前川裕『アウト ゼア 未解決事件ファイルの迷宮』光文社文庫。
元新聞記者の小説家である成瀬幹夫が5つの未解決事件を描くという設定のノン・フィクション風、フィクション短編集。
タイトルは『out there = 未解決で、(犯人等が)捕まっていない 変な、君の悪い(口語)』という意味のようだ。
...続きを読む本作を読んで、マスコミや警察が公表する事件の真相やストーリーはイヤに整然としているが、実際には事件の裏にもう1つの事件が隠れていたり、真相はもっと複雑なのではないかと考えた。短編集全体がそれだけリアリティを感じるような構成になっているところが非常に面白い。しかし、いずれの短編も嫌な後味を残す。
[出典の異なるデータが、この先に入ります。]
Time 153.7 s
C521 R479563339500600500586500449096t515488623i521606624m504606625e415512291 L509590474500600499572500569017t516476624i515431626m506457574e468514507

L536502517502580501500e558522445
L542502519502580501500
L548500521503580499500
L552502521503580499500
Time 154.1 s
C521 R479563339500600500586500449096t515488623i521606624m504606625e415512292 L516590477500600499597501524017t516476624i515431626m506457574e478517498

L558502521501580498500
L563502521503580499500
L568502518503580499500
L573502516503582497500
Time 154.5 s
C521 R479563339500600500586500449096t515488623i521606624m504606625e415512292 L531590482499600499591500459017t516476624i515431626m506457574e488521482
『しりょうのふね』。解決済、未解決を問わず事件の真相というのは結局はこんなものではないのだろうか。真実と思えたことが実は虚偽であったり、その逆もある。物事は時代と共により複雑になり、なかなか真実が見えなくなってきている。今の世が欺瞞に満ちているというのはそういうことなのだろう。
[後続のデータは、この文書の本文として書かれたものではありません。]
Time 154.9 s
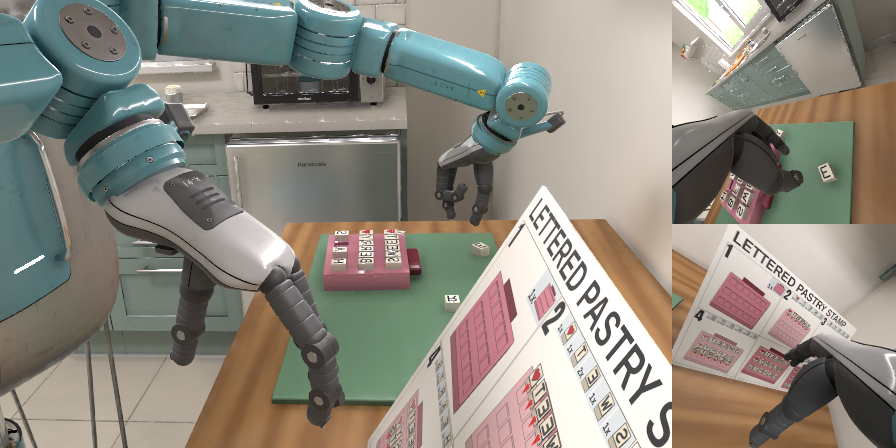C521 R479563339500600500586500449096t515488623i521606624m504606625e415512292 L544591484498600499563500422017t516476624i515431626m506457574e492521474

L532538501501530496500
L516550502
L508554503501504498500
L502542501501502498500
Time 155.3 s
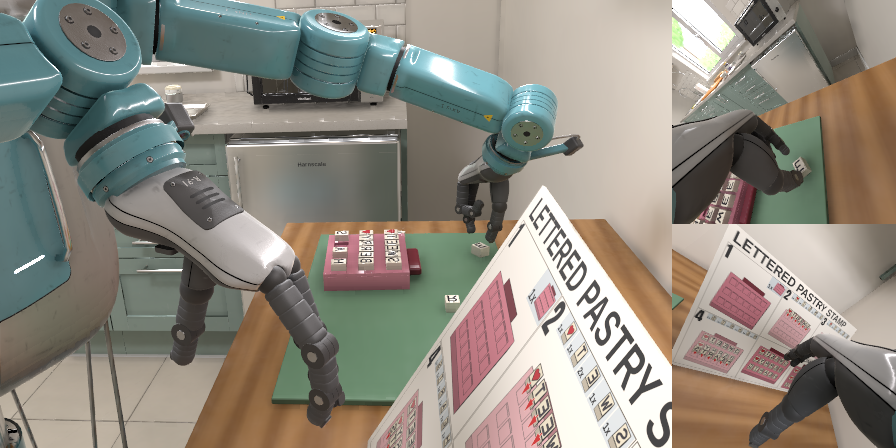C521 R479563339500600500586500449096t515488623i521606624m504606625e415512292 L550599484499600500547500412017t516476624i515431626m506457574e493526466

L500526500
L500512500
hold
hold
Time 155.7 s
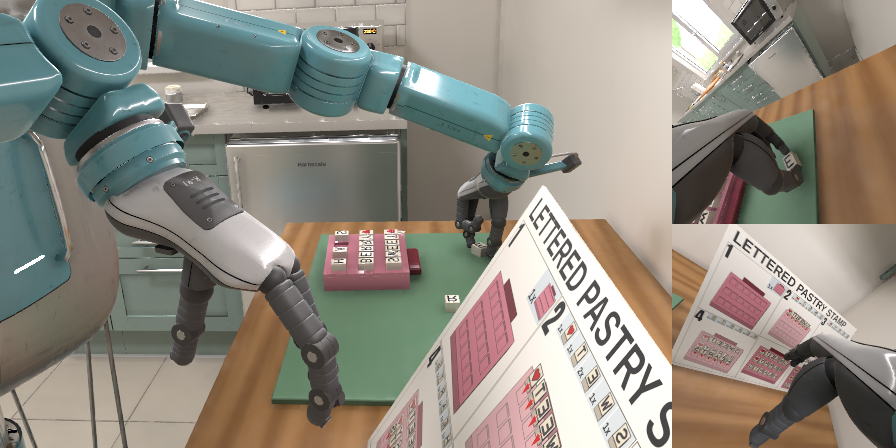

『偽装者の顔』。複雑に入り組んだ人間関係が論理的な思考を阻害し、事件の本質を見えなくすることはよくあること。この短編はこうした見えない事件の本質を見事に描いているように思える。事件の裏には実はもう1つの事件が隠れている……
『たそがれの通り魔』。通り魔事件がいつどこで起こってもおかしくない昨今。『人権』というパワーワードの元、多くのアブない奴等やオカシイ奴等が社会に放置されているのではないだろうか。駅のホームで笑みを浮かべながら踊るように傘の柄を突く男、奇声を発しながらくるくると回り続けている男、怖い顔をして人を押し退けながら突き進む女……怖い。昔はオカシイことを指摘し、周りに注意喚起を促しても『人権』問題にはならなかったと思う。『人権』というパワーワードが席巻する限り、思い切った発言ができず、再び悲劇は起こるのだ。
『みちゆきの夜』。事件の関係者が身内ということで、何とも言えない嫌な後味が残る。しかも、男女関係のこととなると尚更だ。今の世の中、いつどこで事件に巻き込まれるか解らない。いや、知らぬ間に既に事件に巻き込まれているのかも知れない。
『冤罪の条件』。やはり、事件の裏にはもう1つの事件が隠れているのだ。不思議なことに犯罪というのは様々な形で連鎖し、悲劇を増幅させるのだろう。